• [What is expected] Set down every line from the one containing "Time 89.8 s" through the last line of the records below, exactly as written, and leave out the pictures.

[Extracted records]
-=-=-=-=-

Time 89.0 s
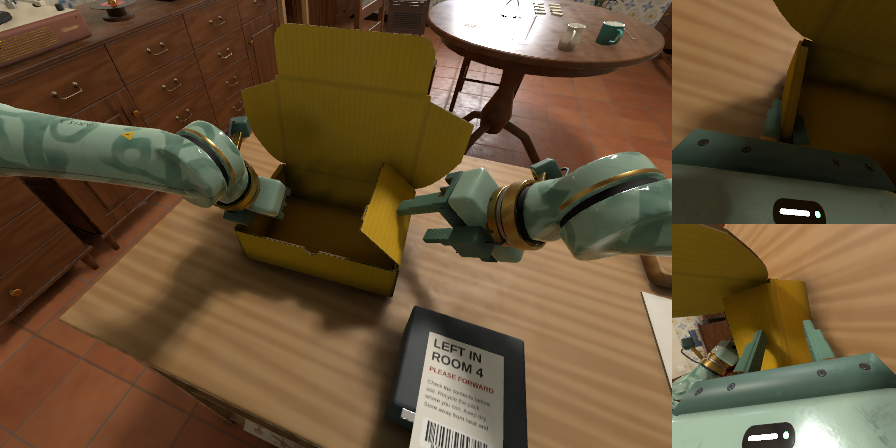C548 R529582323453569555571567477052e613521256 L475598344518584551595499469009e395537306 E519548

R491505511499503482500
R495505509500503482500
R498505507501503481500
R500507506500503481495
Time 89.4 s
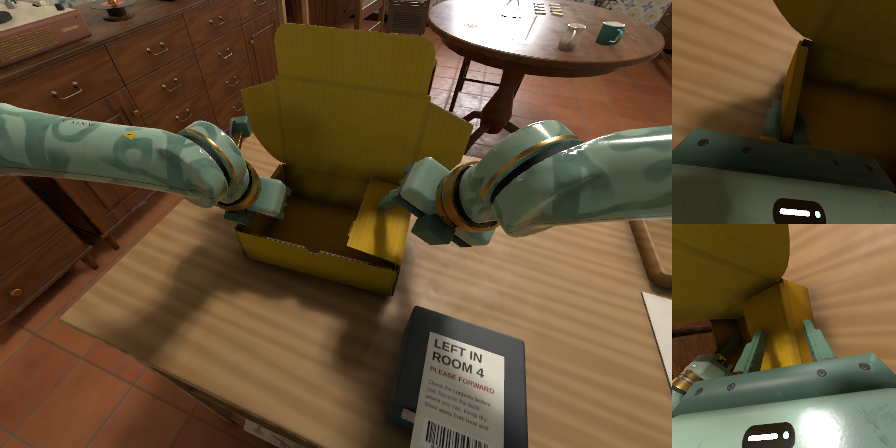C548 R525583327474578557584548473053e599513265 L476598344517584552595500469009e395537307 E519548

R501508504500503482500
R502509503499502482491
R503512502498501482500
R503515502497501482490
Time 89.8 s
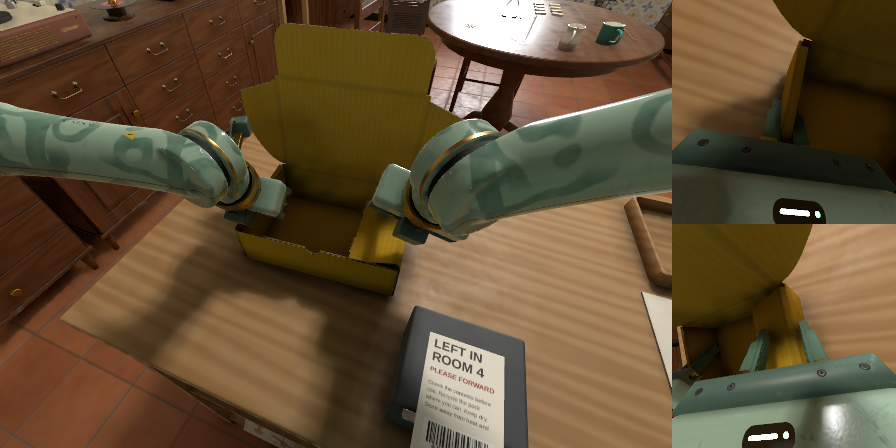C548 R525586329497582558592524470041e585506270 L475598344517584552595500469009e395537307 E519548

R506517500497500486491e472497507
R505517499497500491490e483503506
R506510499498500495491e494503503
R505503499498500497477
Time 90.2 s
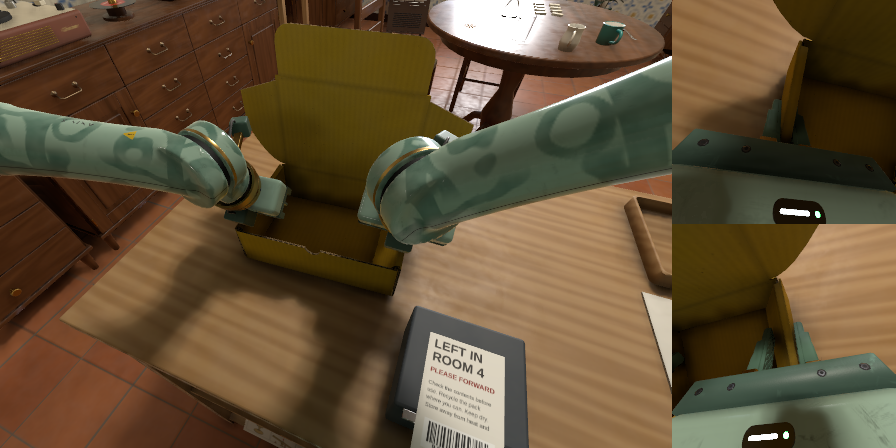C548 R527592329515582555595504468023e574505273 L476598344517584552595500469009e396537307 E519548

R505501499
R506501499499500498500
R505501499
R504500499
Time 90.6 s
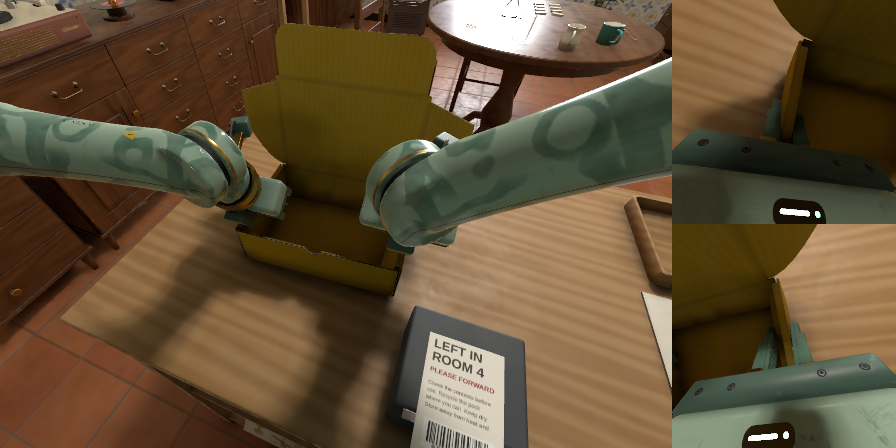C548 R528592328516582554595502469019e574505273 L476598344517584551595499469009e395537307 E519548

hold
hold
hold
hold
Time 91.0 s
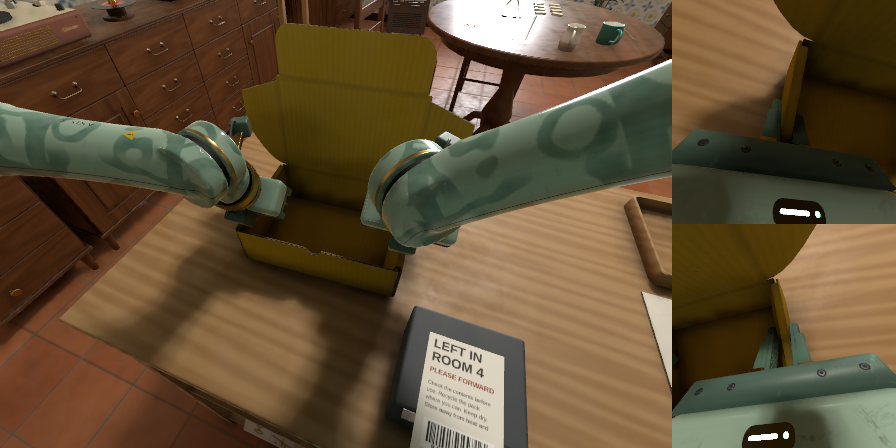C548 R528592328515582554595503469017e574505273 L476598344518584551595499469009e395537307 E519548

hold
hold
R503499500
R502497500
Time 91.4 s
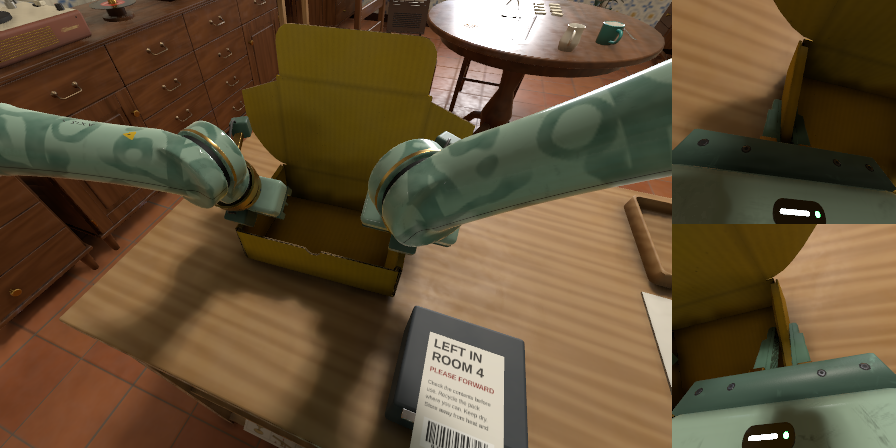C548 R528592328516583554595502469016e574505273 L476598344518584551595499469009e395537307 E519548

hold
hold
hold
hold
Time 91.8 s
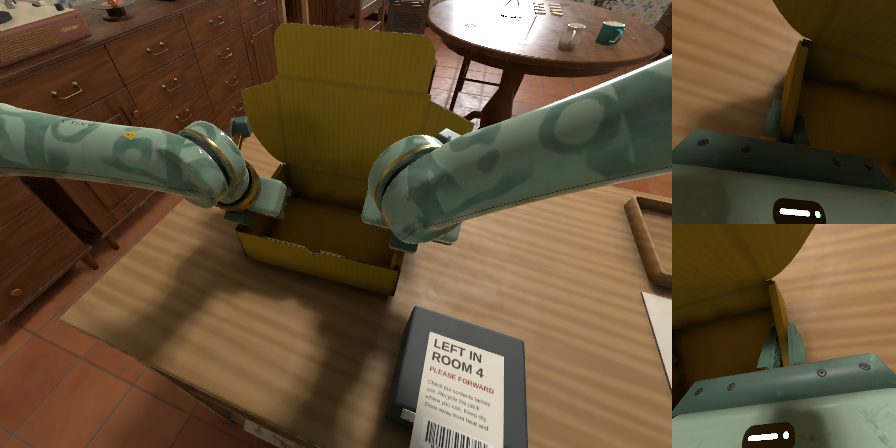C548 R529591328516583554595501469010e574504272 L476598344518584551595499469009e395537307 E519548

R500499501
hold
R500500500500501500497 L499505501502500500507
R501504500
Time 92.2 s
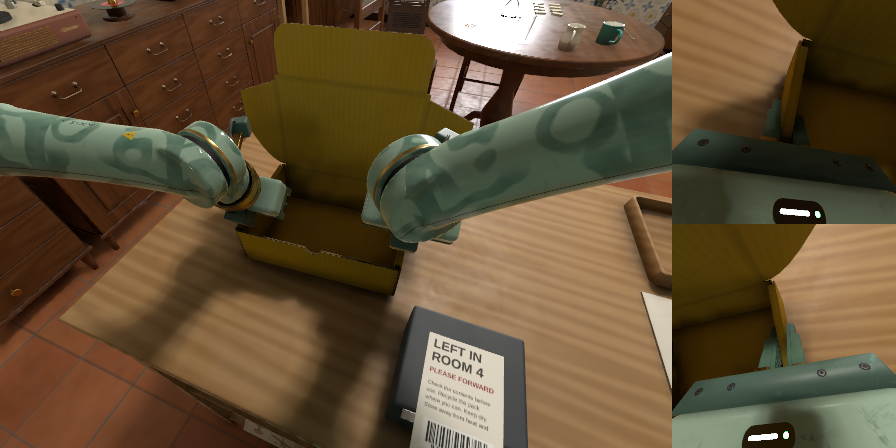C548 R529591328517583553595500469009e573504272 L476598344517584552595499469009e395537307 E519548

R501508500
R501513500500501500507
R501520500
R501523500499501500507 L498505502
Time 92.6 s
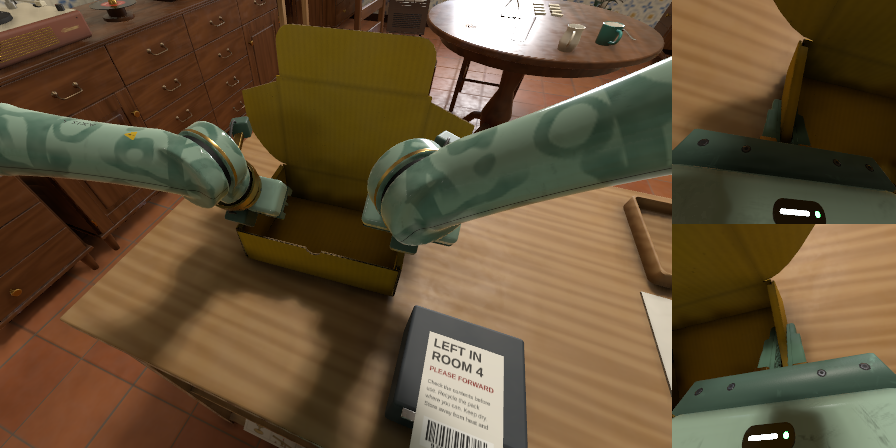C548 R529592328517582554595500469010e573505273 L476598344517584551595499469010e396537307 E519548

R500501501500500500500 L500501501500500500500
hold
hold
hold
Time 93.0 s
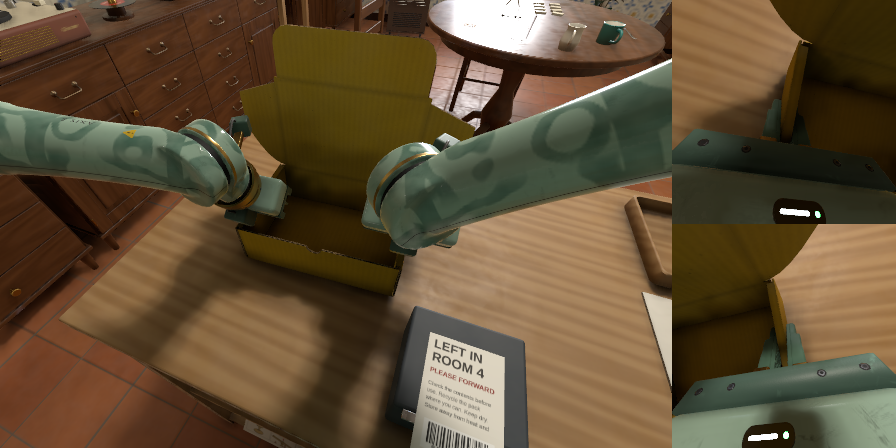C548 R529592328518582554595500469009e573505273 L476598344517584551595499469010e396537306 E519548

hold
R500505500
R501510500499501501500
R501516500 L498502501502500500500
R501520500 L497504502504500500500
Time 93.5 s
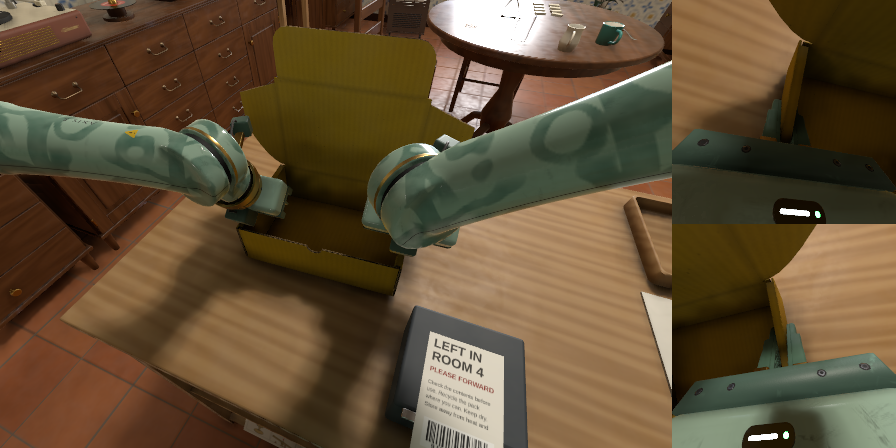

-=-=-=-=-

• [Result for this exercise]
Time 89.8 s
C548 R525586329497582558592524470041e585506270 L475598344517584552595500469009e395537307 E519548

R506517500497500486491e472497507
R505517499497500491490e483503506
R506510499498500495491e494503503
R505503499498500497477
Time 90.2 s
C548 R527592329515582555595504468023e574505273 L476598344517584552595500469009e396537307 E519548

R505501499
R506501499499500498500
R505501499
R504500499
Time 90.6 s
C548 R528592328516582554595502469019e574505273 L476598344517584551595499469009e395537307 E519548

hold
hold
hold
hold
Time 91.0 s
C548 R528592328515582554595503469017e574505273 L476598344518584551595499469009e395537307 E519548

hold
hold
R503499500
R502497500
Time 91.4 s
C548 R528592328516583554595502469016e574505273 L476598344518584551595499469009e395537307 E519548

hold
hold
hold
hold
Time 91.8 s
C548 R529591328516583554595501469010e574504272 L476598344518584551595499469009e395537307 E519548

R500499501
hold
R500500500500501500497 L499505501502500500507
R501504500
Time 92.2 s
C548 R529591328517583553595500469009e573504272 L476598344517584552595499469009e395537307 E519548

R501508500
R501513500500501500507
R501520500
R501523500499501500507 L498505502
Time 92.6 s
C548 R529592328517582554595500469010e573505273 L476598344517584551595499469010e396537307 E519548

R500501501500500500500 L500501501500500500500
hold
hold
hold
Time 93.0 s
C548 R529592328518582554595500469009e573505273 L476598344517584551595499469010e396537306 E519548

hold
R500505500
R501510500499501501500
R501516500 L498502501502500500500
R501520500 L497504502504500500500
Time 93.5 s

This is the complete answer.